8. The main contention of the learned Advocate General on behalf of the appellant Was that as the appellant was continuously living with Ramaswami from 1935 tliere is a presumption that they were living as husband and wife and that the 1st defendant was not his concubine. There is no doubt that the presumption of law is in favour of marriage and against concubinage when a man and a woman have cohabited continuously for a long number of years. Vide Mohabbat Ali v. Mohd. Ibrahim Khan, AIR 1929 PC 135. This presumption is rebuttable as pointed by Fazl Ali, J. in Gokal Chand v. Parvin Kumari, AIR 1952 SC 231. The learned Judge observed as follows at page 233:
'But the presumption which may be drawn from long cohabitation is rebuttable, and if there are circumstances which weaken or destroy that presumption, the court cannot ignore them.' The same view was kid down by the Privy Council in an earlier case reported in Ma Kin Di v. Ma Kin, (18 Mad LJ 3 (PC)). The relevant observations are as follows:
'It is necessary, before applying this presumption to make sure that we have got the conditions necessary for its existence. It is not superfluous to suggest that, first of all, there must be some body of neighbours, many or few, or some sort of public, large or small, before repute can arise. Again, the habit and repute, which alone is effective, is habit and repute of that particular status which, in the country in question, is lawful marriage.
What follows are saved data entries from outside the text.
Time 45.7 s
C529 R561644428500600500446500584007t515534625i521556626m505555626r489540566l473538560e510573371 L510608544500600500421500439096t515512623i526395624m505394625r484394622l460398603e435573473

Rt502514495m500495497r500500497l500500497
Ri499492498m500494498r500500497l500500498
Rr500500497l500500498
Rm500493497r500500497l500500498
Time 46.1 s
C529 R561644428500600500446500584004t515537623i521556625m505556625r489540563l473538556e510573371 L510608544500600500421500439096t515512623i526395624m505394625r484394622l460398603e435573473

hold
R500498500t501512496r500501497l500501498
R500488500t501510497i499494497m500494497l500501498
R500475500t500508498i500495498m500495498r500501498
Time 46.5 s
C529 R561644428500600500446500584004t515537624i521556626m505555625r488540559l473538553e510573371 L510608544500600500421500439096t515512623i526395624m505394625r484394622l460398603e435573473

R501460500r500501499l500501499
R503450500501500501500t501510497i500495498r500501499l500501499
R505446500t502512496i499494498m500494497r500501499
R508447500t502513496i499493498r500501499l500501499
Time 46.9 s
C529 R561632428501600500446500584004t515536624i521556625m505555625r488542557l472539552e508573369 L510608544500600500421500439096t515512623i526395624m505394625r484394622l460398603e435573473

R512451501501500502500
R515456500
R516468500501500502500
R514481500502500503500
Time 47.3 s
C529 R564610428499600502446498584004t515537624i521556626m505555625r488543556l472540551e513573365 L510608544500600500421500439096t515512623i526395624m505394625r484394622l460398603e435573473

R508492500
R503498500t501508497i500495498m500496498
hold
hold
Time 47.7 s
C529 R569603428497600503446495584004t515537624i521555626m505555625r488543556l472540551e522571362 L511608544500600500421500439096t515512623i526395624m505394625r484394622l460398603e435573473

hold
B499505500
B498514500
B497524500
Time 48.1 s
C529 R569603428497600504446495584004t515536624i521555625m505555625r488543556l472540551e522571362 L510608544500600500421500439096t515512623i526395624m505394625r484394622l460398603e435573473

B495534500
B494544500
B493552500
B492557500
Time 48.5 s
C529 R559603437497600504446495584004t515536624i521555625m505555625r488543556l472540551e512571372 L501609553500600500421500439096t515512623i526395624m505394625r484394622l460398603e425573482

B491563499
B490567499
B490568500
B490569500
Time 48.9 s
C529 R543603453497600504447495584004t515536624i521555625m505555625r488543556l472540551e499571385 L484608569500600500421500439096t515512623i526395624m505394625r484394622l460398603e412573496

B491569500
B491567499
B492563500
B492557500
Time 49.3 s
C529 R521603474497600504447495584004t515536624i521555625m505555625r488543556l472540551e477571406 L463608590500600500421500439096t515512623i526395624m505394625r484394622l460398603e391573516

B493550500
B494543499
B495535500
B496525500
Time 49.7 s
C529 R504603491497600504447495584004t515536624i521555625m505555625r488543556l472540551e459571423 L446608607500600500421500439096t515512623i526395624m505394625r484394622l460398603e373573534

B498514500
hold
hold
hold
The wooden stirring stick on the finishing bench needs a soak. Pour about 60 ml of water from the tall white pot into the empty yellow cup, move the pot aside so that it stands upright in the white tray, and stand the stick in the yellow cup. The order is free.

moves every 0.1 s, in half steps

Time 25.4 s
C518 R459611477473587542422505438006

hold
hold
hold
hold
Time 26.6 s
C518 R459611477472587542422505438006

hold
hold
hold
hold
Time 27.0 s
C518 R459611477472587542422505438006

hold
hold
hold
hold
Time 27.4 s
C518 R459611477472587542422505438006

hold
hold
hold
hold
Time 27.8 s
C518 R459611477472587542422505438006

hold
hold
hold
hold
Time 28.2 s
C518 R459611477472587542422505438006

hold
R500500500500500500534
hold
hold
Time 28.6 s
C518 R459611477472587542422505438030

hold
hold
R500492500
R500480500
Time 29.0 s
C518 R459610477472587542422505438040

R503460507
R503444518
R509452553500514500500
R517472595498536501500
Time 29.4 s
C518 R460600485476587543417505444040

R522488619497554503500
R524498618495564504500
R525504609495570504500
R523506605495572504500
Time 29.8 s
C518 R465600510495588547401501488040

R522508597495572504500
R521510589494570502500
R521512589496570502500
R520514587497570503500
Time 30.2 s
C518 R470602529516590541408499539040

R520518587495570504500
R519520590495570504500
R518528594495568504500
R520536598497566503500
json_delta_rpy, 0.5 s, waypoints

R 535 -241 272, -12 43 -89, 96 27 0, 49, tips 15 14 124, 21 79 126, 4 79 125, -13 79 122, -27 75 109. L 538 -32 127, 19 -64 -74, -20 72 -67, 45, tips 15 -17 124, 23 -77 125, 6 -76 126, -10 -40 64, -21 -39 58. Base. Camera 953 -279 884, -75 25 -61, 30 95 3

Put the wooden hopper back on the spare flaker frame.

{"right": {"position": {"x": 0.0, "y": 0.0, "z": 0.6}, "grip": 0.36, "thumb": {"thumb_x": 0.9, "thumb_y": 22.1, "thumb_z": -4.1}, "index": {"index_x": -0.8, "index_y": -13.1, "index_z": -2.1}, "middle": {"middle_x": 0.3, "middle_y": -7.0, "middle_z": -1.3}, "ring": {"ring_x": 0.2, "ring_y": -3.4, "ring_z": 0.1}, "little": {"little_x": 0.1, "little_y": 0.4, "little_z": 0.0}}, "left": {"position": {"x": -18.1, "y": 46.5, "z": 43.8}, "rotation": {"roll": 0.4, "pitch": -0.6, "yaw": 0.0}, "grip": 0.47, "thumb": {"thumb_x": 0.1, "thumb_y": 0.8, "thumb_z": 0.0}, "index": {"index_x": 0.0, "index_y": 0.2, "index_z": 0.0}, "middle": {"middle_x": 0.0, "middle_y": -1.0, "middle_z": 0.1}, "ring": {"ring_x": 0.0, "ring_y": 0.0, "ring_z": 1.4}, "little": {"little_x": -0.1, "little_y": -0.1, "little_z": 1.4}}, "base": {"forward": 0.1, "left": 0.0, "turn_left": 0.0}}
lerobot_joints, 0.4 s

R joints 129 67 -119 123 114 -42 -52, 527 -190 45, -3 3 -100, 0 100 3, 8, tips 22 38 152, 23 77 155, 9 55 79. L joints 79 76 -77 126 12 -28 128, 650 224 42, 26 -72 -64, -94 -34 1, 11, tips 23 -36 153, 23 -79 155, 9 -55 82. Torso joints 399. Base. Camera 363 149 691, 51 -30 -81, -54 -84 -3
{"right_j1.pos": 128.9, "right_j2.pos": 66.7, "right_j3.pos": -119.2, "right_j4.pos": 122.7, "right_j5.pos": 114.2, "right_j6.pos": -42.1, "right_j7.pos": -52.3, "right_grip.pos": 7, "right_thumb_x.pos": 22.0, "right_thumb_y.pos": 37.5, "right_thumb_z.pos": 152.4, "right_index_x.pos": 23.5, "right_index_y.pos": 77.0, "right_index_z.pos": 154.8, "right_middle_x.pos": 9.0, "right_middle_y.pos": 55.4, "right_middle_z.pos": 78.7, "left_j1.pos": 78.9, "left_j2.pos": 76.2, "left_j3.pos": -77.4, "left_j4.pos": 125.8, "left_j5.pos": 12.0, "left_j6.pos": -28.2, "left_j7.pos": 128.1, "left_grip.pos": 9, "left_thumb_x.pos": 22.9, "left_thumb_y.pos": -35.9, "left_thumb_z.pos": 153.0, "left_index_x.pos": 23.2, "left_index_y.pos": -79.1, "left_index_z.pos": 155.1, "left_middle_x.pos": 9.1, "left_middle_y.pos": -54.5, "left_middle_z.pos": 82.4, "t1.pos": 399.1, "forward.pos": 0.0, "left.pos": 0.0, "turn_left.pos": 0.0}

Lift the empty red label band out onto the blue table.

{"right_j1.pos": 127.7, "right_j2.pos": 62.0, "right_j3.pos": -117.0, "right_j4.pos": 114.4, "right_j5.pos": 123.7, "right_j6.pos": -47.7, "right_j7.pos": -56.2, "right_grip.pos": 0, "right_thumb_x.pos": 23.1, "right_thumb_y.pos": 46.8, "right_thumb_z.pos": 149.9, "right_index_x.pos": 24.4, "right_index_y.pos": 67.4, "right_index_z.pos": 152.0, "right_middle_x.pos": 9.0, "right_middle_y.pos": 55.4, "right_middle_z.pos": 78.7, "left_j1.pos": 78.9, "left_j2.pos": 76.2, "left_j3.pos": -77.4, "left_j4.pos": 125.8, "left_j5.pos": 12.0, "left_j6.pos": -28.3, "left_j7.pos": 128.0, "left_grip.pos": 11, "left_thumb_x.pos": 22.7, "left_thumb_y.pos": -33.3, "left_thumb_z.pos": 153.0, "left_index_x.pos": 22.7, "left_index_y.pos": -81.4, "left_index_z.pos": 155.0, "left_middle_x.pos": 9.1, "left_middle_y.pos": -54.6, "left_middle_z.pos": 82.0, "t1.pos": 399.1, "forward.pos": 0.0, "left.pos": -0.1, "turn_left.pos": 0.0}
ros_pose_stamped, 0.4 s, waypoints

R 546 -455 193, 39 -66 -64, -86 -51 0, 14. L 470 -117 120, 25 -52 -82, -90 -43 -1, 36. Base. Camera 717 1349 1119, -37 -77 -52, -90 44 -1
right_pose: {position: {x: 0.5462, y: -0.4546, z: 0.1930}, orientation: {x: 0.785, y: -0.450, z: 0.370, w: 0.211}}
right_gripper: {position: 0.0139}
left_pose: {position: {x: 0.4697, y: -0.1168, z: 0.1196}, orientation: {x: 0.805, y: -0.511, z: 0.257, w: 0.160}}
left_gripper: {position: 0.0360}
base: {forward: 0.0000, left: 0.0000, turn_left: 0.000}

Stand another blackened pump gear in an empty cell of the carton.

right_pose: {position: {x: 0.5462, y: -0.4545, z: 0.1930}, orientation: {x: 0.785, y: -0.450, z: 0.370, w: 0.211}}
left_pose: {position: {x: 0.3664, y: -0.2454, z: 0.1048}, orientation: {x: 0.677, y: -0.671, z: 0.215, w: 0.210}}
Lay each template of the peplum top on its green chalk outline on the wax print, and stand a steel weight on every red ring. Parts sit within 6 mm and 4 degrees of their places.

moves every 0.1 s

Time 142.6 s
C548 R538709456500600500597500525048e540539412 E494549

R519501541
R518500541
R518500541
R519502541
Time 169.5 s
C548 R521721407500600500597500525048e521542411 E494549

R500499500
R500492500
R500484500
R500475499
The difference between English and Oriental customs about the relations of the sexes make such caution especially necessary. Among most English people, open cohabitation without marriage is so uncommon that the fact of cohabitation in many classes of society of itself sets up, as matter of fact, a repute of marriage. But, in countries where customs are different, it is necessary to be more discriminating, more especially owing to the laxity with which the word 'wife' is used by witnesses in regard to connexions not reprobated by opinion, bus not constituting marriage'.
But when a person is already married, no presumption of a second marriage arises by reason of long cohabitation. Vide S. A. No. 592 of 1921 dated 18th January 1924: (46 Mad LJ (SN) 8). It is clear from the facts set out above that Ramaswami was already married to the 3rd defendant. Exhibit B-11 shows that the 1st defendant and her brother owned a Devadasi inam. The 1st defendant belongs to Kalavanthula or dancing girl community. The evidence of D. W. 3, which I accept, is clearly to the effect that Ramaswami was keeping the 1st defendant as his concubine at Racherla and that he brought her later on to his residential house, I am inclined to hold on the facts of this case that the presumption of law is sufficiently rebutted.
9. There is no evidence on behalf of the 1st defendant as to the factum of marriage in 1936. The mere fact that she was described as a wife in documents ranging from 1953 does not establish that she is the lawfully wedded wife.
10. In the result, the appeal fails and is dismissed with costs of the 3rd respondent.